Phase Transformation Kinetics Model for Metals
Daniel N. Blaschke, Abigail Hunter, Dean L. Preston
TL;DR
The paper develops a phase-field-based kinetics model for solid-solid metal transformations by extending the Levitas-Preston framework to arbitrary pressure, enabling calculation of interface speeds, critical nuclei energies, and nucleation rates for homogeneous, grain-site, and dislocation-mediated pathways. It combines a quartic Gibbs free energy in an order parameter with TDGL dynamics and KJMA theory to predict the time evolution of phase volume fractions under ramp loading, demonstrated on the $\alpha$-Fe$\rightarrow$ $\epsilon$-Fe transition. Key contributions include explicit expressions for A–M interface speeds, 1D and 3D nuclei energies and widths, site-specific nucleation rates, and a quantitative assessment of microstructure sensitivity (grain size, dislocation density) on transformation kinetics.
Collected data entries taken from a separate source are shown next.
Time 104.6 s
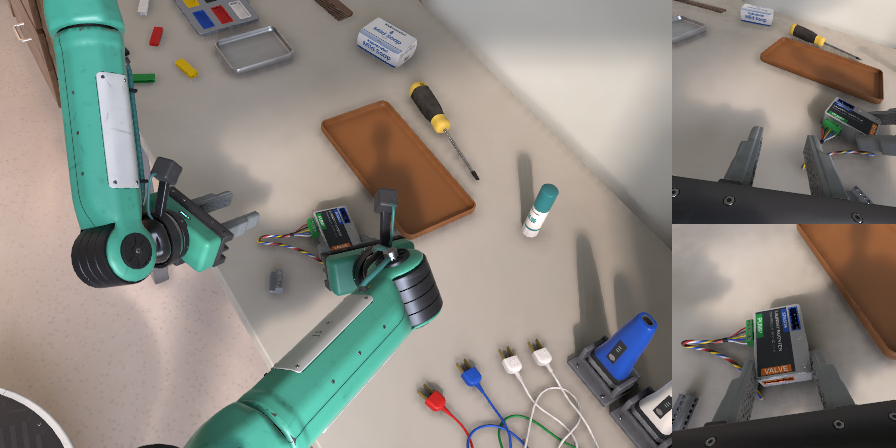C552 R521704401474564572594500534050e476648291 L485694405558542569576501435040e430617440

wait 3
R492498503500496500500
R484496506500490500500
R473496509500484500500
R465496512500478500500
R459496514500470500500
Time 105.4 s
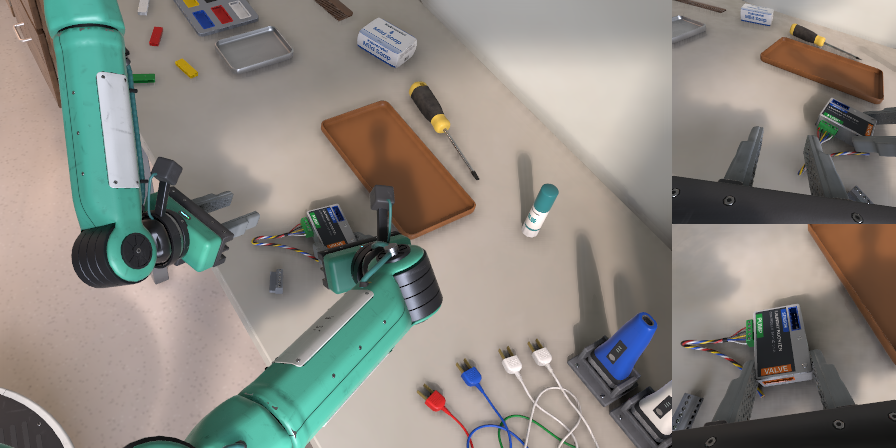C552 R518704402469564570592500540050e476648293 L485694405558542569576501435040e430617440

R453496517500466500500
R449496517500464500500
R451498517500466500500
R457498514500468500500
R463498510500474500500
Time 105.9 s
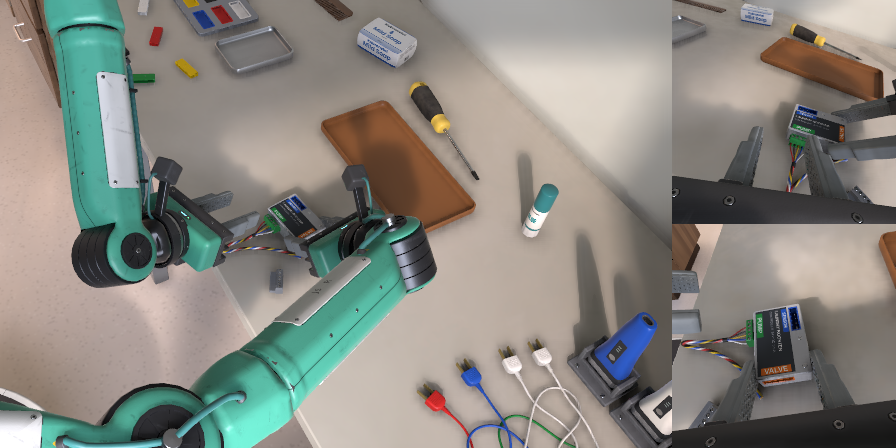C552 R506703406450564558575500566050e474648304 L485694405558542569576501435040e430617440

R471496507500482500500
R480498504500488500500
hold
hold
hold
The results underscore the substantial influence of microstructure on phase transformation timing and overshoot pressures, and highlight the need for detailed microstructural characterization to improve predictive capability in metallic systems under high-rate loading.
Abstract
We develop a new model for phase transformation kinetics in metals by generalizing the Levitas-Preston (LP) phase field model of martensite phase transformations (see Levitas and Preston (2002a,b); Levitas, Preston and Lee (2003)) to arbitrary pressure. Furthermore, we account for and track: the interface speed of the pressure driven phase transformation, properties of critical nuclei, as well as nucleation at grain sites and on dislocations and homogeneous nucleation. The volume fraction evolution of each phase is described by employing KJMA (Kolmogorov, 1937; Johnson and Mehl, 1939; Avrami, 1939, 1940, 1941) kinetic theory. We then test our new model for iron under ramp loading conditions and compare our predictions for the $α\toε$ iron phase transition to experimental data of Smith et al. (2013). More than one combination of material and model parameters (such as dislocation density and interface speed) led to good agreement of our simulations to the experimental data, thus highlighting the importance of having accurate characterization data for the microstructure of the sample under consideration.